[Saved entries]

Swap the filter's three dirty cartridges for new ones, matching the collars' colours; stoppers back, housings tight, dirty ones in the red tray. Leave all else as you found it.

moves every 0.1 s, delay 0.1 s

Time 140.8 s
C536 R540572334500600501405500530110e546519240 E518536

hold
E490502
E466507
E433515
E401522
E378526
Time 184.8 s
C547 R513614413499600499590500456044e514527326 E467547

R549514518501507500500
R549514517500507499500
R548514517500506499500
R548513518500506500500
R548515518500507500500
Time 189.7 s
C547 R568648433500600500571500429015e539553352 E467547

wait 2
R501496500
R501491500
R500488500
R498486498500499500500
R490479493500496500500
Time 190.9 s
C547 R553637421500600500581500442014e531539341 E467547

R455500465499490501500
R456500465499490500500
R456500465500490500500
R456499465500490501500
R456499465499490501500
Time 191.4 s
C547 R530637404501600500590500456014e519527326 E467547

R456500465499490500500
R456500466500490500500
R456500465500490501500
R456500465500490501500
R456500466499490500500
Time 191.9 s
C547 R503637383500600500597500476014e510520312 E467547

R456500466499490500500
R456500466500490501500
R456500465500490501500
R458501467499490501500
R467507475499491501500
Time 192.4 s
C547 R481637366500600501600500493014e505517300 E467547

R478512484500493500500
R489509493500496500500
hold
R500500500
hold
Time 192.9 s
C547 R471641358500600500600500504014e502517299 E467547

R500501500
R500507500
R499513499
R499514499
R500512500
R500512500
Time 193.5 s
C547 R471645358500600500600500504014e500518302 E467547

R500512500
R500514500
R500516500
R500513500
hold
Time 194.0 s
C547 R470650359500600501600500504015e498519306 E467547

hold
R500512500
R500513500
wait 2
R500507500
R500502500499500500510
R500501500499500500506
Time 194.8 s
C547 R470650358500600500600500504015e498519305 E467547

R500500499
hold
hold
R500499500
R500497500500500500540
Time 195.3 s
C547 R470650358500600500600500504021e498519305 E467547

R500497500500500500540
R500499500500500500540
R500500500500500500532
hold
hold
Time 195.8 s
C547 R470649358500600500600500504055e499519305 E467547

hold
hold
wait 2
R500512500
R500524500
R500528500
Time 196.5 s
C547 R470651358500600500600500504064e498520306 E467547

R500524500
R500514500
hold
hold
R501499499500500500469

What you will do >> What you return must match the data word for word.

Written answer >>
Swap the filter's three dirty cartridges for new ones, matching the collars' colours; stoppers back, housings tight, dirty ones in the red tray. Leave all else as you found it.

moves every 0.1 s, delay 0.1 s

Time 140.8 s
C536 R540572334500600501405500530110e546519240 E518536

hold
E490502
E466507
E433515
E401522
E378526
Time 184.8 s
C547 R513614413499600499590500456044e514527326 E467547

R549514518501507500500
R549514517500507499500
R548514517500506499500
R548513518500506500500
R548515518500507500500
Time 189.7 s
C547 R568648433500600500571500429015e539553352 E467547

wait 2
R501496500
R501491500
R500488500
R498486498500499500500
R490479493500496500500
Time 190.9 s
C547 R553637421500600500581500442014e531539341 E467547

R455500465499490501500
R456500465499490500500
R456500465500490500500
R456499465500490501500
R456499465499490501500
Time 191.4 s
C547 R530637404501600500590500456014e519527326 E467547

R456500465499490500500
R456500466500490500500
R456500465500490501500
R456500465500490501500
R456500466499490500500
Time 191.9 s
C547 R503637383500600500597500476014e510520312 E467547

R456500466499490500500
R456500466500490501500
R456500465500490501500
R458501467499490501500
R467507475499491501500
Time 192.4 s
C547 R481637366500600501600500493014e505517300 E467547

R478512484500493500500
R489509493500496500500
hold
R500500500
hold
Time 192.9 s
C547 R471641358500600500600500504014e502517299 E467547

R500501500
R500507500
R499513499
R499514499
R500512500
R500512500
Time 193.5 s
C547 R471645358500600500600500504014e500518302 E467547

R500512500
R500514500
R500516500
R500513500
hold
Time 194.0 s
C547 R470650359500600501600500504015e498519306 E467547

hold
R500512500
R500513500
wait 2
R500507500
R500502500499500500510
R500501500499500500506
Time 194.8 s
C547 R470650358500600500600500504015e498519305 E467547

R500500499
hold
hold
R500499500
R500497500500500500540
Time 195.3 s
C547 R470650358500600500600500504021e498519305 E467547

R500497500500500500540
R500499500500500500540
R500500500500500500532
hold
hold
Time 195.8 s
C547 R470649358500600500600500504055e499519305 E467547

hold
hold
wait 2
R500512500
R500524500
R500528500
Time 196.5 s
C547 R470651358500600500600500504064e498520306 E467547

R500524500
R500514500
hold
hold
R501499499500500500469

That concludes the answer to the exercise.